Stern’s market has spiked recently as keen buyers focus on overlooked modern masters. Her career-defining achievements as a painter were made in Europe and Africa amid the geo-political conflict of the 1930s. She completed the portrait in the Bonhams sale in 1946 during her second trip to the Belgian Congo. The woman depicted, a member of the Tutsi (Watussi) aristocracy, is shown in traditional ceremonial Rwandan dress, and is said to be a member of the Rwandan nobility who became a political exile after Belgian colonization in the 1930s. It is one of two portraits of the woman that were included in Stern’s major 1947 solo exhibition at the Galerie des Beaux Arts in Paris.

Peppiatt attributed the competitive bidding for the work to the sitter’s having been someone “whose innate nobility Stern deeply admired.” Other notable modern paintings were still life works by Nigerian artist Demas Nwoko, which sold for £187,000 – and another by Stern which went for £87,000.

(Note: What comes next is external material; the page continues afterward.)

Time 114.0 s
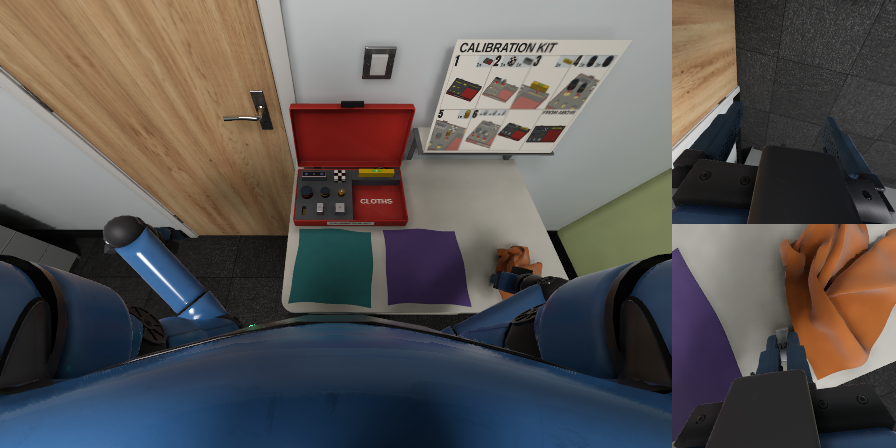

Also contributing to the sale’s solid numbers was an archive of more than 1,000 images sourced from the family-run studio of South African photographer, Z.J.S Ndimande, which brought in £40,000. Founded in 1940, the Greystown studio was forced to relocate in 1968 due to pre-apartheid redistricting. Taken between 1964-1983, the set of photographs represent a time of communal resistance throughout the nation — regional photo studios were crucial spaces for documenting citizens during political strife, and Ndimande’s shoots vividly capture each sitter.